Era la barca a motore di Danilo, il traghettatore solitario.
Ci veniva incontro dalla riva Emiliana, puntino in controluce sopra il nastro traslucido migrante.
All'imbarcadero c'erano tre giganteschi olandesi intabarrati che lo aspettavano sacco in spalla; lui ricaricò sul motoscafo poi ci disse: "venite, vi aspetto sull'altra riva”, come se la visita di cortesia non fosse da mettere in discussione.
Parlava e parlava il buon Danilo, senza riuscire a stanare dalla cucina una misteriosa moglie che forse non ne poteva più di pellegrini e rievocazioni in costume.
Ma noi convenimmo che c'era assai più anima nella perorazione di quell'uomo semplice che nella lezione di cento cattedratici.
Fu un piacere speciale ascoltare il santo traghettatore quando ci dipinse un fiume assai più largo di quello attuale, verso in una topografia ramificata di ponti, isolotti, canali e guadi.

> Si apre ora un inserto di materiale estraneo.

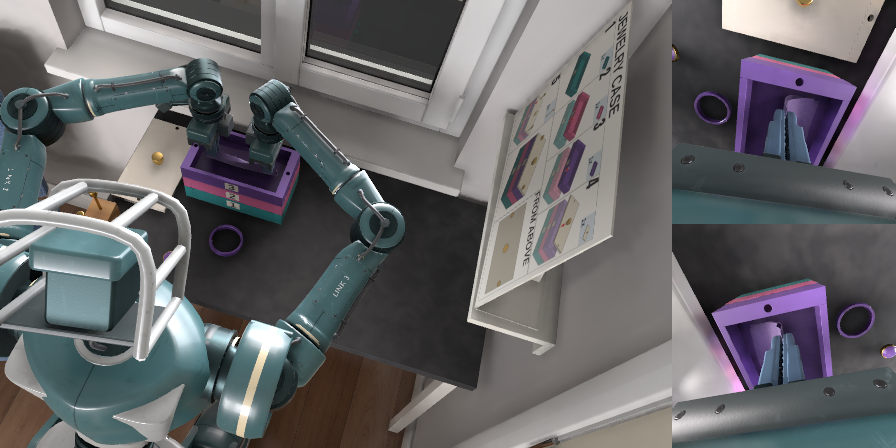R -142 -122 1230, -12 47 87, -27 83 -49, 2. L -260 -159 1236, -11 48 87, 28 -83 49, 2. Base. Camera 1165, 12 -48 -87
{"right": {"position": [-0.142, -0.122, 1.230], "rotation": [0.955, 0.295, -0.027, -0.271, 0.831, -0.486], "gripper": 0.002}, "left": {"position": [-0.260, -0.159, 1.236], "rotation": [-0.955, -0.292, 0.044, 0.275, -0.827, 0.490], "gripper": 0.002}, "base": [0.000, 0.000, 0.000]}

Parisi trasse dal suo parolaio fluviale nomi a noi del tutto nuovi, come botterone, mezzano, novalestri e mortizia; il tutto per spiegare come in antico il fiume, spalmato sul territorio più vasto, rallentasse in modo molto più visibile, in quel punto fra la collina di San Colombano e il dosso di Stradella.
“Qui si passava, qui era il guado, non servivano nemmeno i ponti. Si tagliavano piante e si facevano zattere, poi si lasciava che andassero, e si passava di isola in isola. Si andava un po' a piedi, un po' in zattere un po' in barca. E così hanno fatto tutti. Prima i romani, per attaccare briga con Annibale dalle parti del Ticino, poi le armate francesi del 1700, poi i tedeschi nel 1945 dopo lo sfondamento della linea gotica. È qui che passa un bel pezzo di storia del nord Italia.“
Come sempre, le cose belle del mio smemorato paese nascevano dalla testarda resistenza di pochi, in quello strano spazio di libertà consentito dall'indifferenza dei potenti.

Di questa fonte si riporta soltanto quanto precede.